This morning I received an email via a colleague from a AE admin at another company. He was asking for help getting SSO working with the Automation Engine. I wrote up a summary of recommendations and findings based on my experience with this topic. I thought it might be worthwhile to post this summary here.
Single sign-on with the Automation Engine: recommendations & findings
- I found that single sign-on
does not work reliably in AE systems running on multiple nodes. I was
able to get single sign-on working reliably only when the Automation
Engine server was running on just one node. (See the detailed
discussion below about SSO on multi-node AE servers.)
- Be sure to use Oracle version
of Java, not IBM or some other flavor.
- Don’t forget to install the two
JARs of Java Cryptography Extension (JCE) Unlimited Strength
Jurisdiction Policy in
$JAVA_HOME/lib/security
. This must be done for both
the JRE running the JWP, and the JRE running the UC4 GUI. The single sign-on documentation did not make this clear
before, but it has since been updated. - Similarly, don’t forget to
install the proper JDBC driver in AE server lib directory. The JWP installation documentation describes this pretty
well. One note: LDAP-based connection strings like
jdbc:oracle:thin:@ldap://oraclenameserver…
do not work with the JWP. We
had to stick with a basic connection string likejdbc:oracle:thin:@oracleserver...
(We opened a product enhancement request for this: PMPER-454:
JWP should support LDAP-based Oracle JDBC connection strings in ucsrv.ini) - Initially, to aid
troubleshooting, start the JWP from the command line, with Kerberos
debugging enabled:
java ... -Dsun.security.krb5.debug=true -jar
ucsrvjp.jar ...
This will allow you to watch the Kerberos communication between the JWP
and the KDC, and pinpoint the underlying causes of many problems. Once you
have gotten things working, you cant start the JWP via the service manager. - If you see the error “U0003127
Logon error: Access denied” when turning on the integrated
authentication check box in the login window, there are two possible
fixes:
- Start the UI as an administrative user; or
- Enable AllowTGTSessionKey
in Windows.
This limitation is arguably due to a bug in the underlying SSO framework from Oracle: JDK-6722928.
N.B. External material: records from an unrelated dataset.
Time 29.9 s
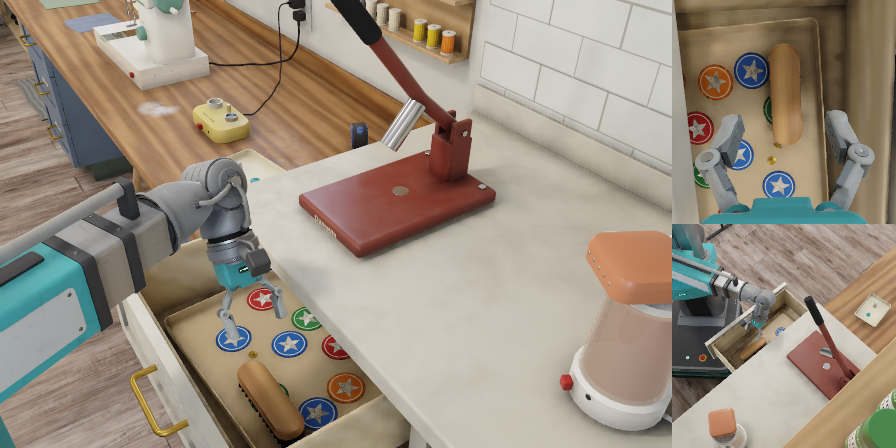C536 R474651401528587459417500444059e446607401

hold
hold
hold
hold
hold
SSO on multi-node AE servers
The Automic SSO
documentation claims that SSO will work in AE systems running on more than one
node. However, I was never able to figure out how to make it work reliably.
Firstly, the Automic documentation fails to mention something very important:
1. A separate service
user must be defined for each node on which the Automation Engine
runs.
A service user (or technical user) must be created to run the JWP.
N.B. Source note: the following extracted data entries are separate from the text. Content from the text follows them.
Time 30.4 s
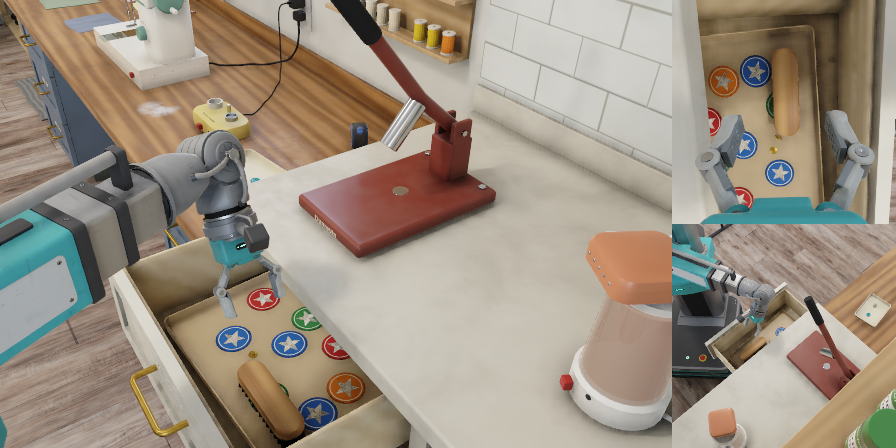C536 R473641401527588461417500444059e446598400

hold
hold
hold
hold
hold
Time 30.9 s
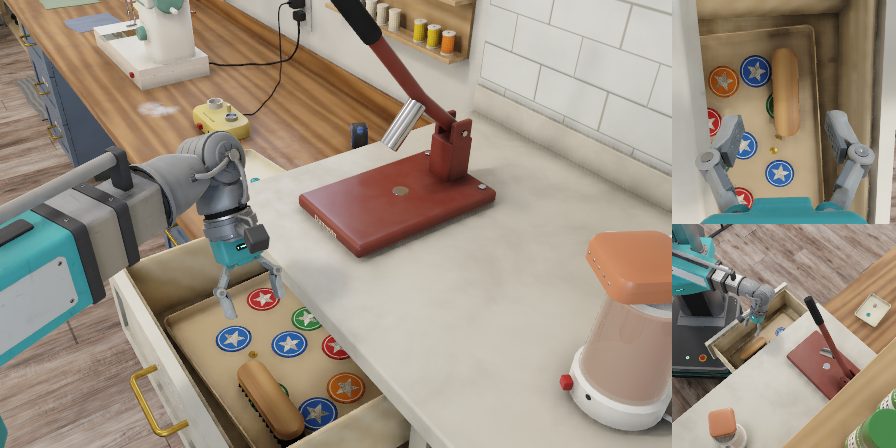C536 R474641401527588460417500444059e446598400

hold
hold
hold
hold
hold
The JWP, running as this user, connects to the KDC to authenticate. The KDC
will not be able to find an SPN defined on the service user, unless the userPrincipalName
of the currently logged-in user is also set to the SPN being used to authenticate.
Andreas at Automic Development confirmed that it won’t work to
use the same service user on both nodes, because the UPN must match the SPN.
This means that if you run the AE on two nodes, then you must create two separate
users. Each service user must be associated with just one AE node. The userPrincipalName
attribute of each user must be set to the same thing as the servicePrincipalName.
For example:
We opened problem
ticket PRB00119215
with Automic about this omission from the documentation. They have promised to
update the documentation to make it clear that a separate service/technical
user must be defined for each AE node.
2. Even with a separate
service user defined on each node, SSO may not work reliably in multi-node AE
systems
The reason, I believe, is that the JWP does not select the SPN it
uses to authenticate with the KDC based on the hostname of the node where the
JWP is running, but instead based on the node where the CP to which the UI
connected is running.
|
I’ll explain this in a bit more detail. When the User Interface
connects to the AE, it connects to a communications process (CP). Which CP the UI connects to
is somewhat unpredictable. (It depends on the order of addresses in the CP
list in the uc4config.xml file.)
During single sign-on, the process works like this:
1.
User Interface connects to CP
2.
CP connects to JWP
3.
JWP authenticates with KDC
If all CPs and WPs are running on the same node, it’s simple and
will work fine every time.
If however, if the Automation Engine processes are running on
multiple nodes, as depicted in the figure to the left, then about half of the
time, the CP will connect to a JWP running on a different node. E.g.:
1. User Interface connects to CP on uc4a
2. CP on uc4a connects to JWP
on uc4b 3.
JWP on uc4b tries to authenticate with KDC using an SPN like UC4/uc4a.mycompany.com@MYREALM
|
I suspect that because
of the above problem, SSO will not work reliably in systems with more than one
AE node, even if a unique service user is defined for each AE node.
Automic is
investigating this in PRB00111313.
I will update this discussion thread soon as I have news from Automic. One possible way of fixing this
problem would be to force the CP connect to a JWP running on the same node.
(This would mean that at least one JWP would have to be running on any node running a CP.)